L. P. Jai

Personal information
- Full name: Laxmidas Purshottamdas Jai
- Born: 1 April 1902 Bombay, Bombay Presidency, British India
- Died: 29 January 1968 (aged 66) Bombay, Maharashtra, India
- Nickname: Lallubhai
- Batting: Right-handed
- Role: Batsman

International information
- National side: India (1933);
- Only Test (cap 13): 15 December 1933 v England

Domestic team information
- 1920–1941: Hindus
- 1926–1941: Bombay

Career statistics
| Competition | Test | First-class |
| Matches | 1 | 67 |
| Runs scored | 19 | 3,231 |
| Batting average | 9.50 | 31.99 |
| 100s/50s | 0/0 | 6/19 |
| Top score | 19 | 156 |
| Balls bowled | – | 210 |
| Wickets | – | 3 |
| Bowling average | – | 44.66 |
| 5 wickets in innings | – | 0 |
| 10 wickets in match | – | 0 |
| Best bowling | – | 1/6 |
| Catches/stumpings | 0/– | 26/– |
- Source: ESPNcricinfo, 13 May 2020

= L. P. Jai =

Laxmidas Purshottamdas Jai (1 April 1902 – 29 January 1968) was a major figure in Indian cricket between the wars.
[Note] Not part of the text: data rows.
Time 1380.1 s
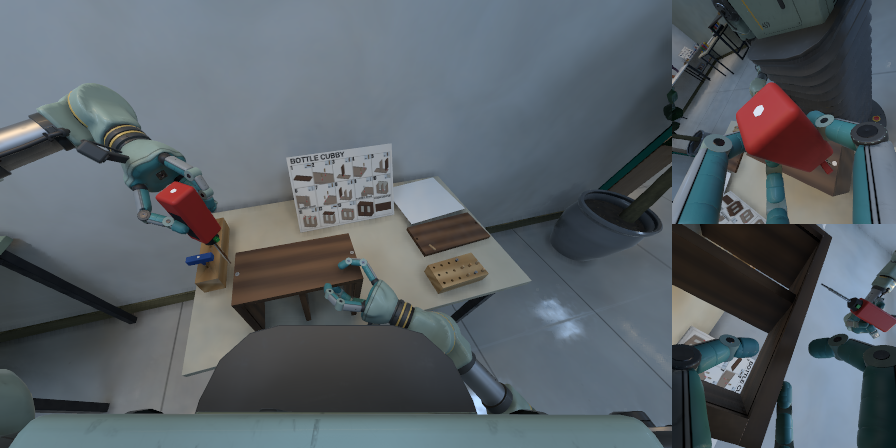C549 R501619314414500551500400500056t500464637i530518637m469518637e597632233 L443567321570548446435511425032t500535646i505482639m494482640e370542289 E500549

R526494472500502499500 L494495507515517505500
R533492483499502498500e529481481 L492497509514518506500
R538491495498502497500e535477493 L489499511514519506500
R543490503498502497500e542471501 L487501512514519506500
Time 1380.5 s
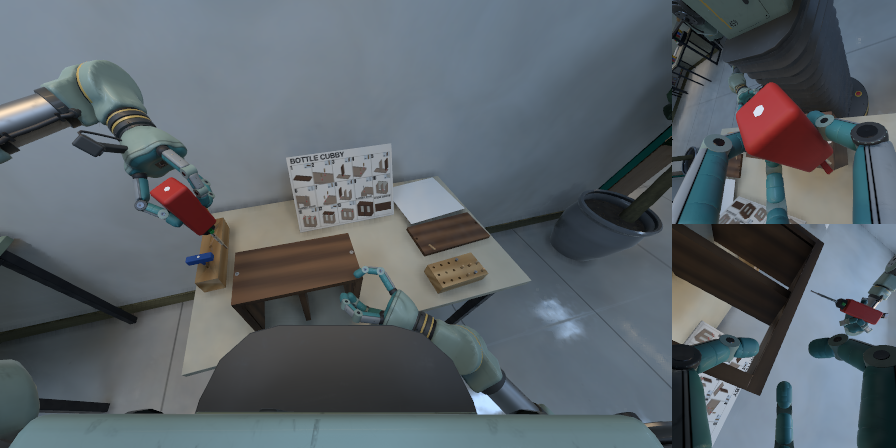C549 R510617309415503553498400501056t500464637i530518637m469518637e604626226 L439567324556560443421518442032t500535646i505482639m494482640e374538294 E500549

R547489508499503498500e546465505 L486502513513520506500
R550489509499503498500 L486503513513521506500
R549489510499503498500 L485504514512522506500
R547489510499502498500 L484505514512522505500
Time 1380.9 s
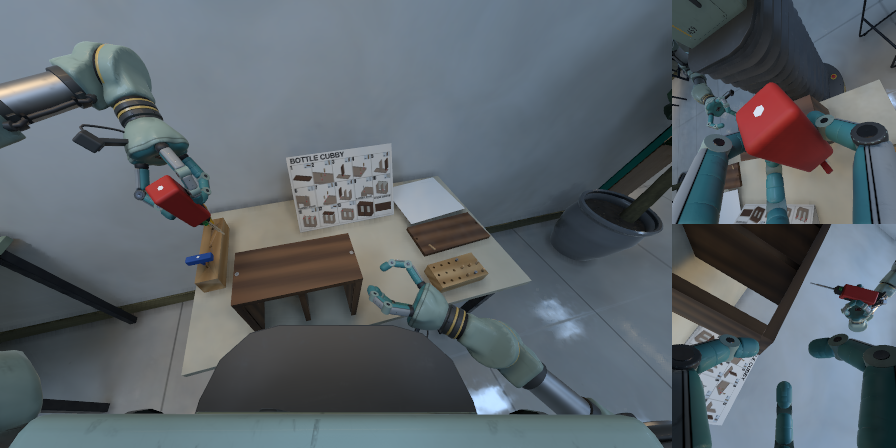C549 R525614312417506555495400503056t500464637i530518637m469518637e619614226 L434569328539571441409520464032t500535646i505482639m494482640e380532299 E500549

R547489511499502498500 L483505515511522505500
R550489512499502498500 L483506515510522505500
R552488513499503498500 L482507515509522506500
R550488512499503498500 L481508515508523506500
Jai was born in a Gujarati family in Bombay. Jai was a graceful right-handed stroke-player. Most of his finer innings came in the Bombay Quadrangular competition. He captained Bombay to the title in the first-ever Ranji Trophy championship.

Because of the Hindu Gymkhana's opposition in protest against the jailing of Indian political leaders, Jai along with Vijay Merchant and Champak Mehta were unavailable for trial matches to select the Indian team that toured England in 1932. The tour included India's first ever Test match. His only Test was the first ever in India. He toured England in 1936 but a broken finger restricted his appearances.

He was a selector in the 1950s, before resigning over a dispute during the 1958/59 series against West Indies. The trophy awarded to the scorer of the fastest hundred in Ranji trophy every season was named after him.

==Career==
As was the case with cricketers prior to commercial sponsorships, Jai was employed by the Imperial Bank of India, later State Bank of India, by way of a job for life. This helped to nurture his hobby, philately. He became an eminent philatelist, being in a position to "rescue" every stamped envelope that came to the bank every day. He specialised in British Empire stamps.

==Family/Personal Life==
Jai was married to Kanta. They had two children. His son Shashikant is a businessman in Nairobi and his daughter Purnima Zaveri is a renowned singer.

Jai died on 29 January 1968 in Bombay from cardiac arrest.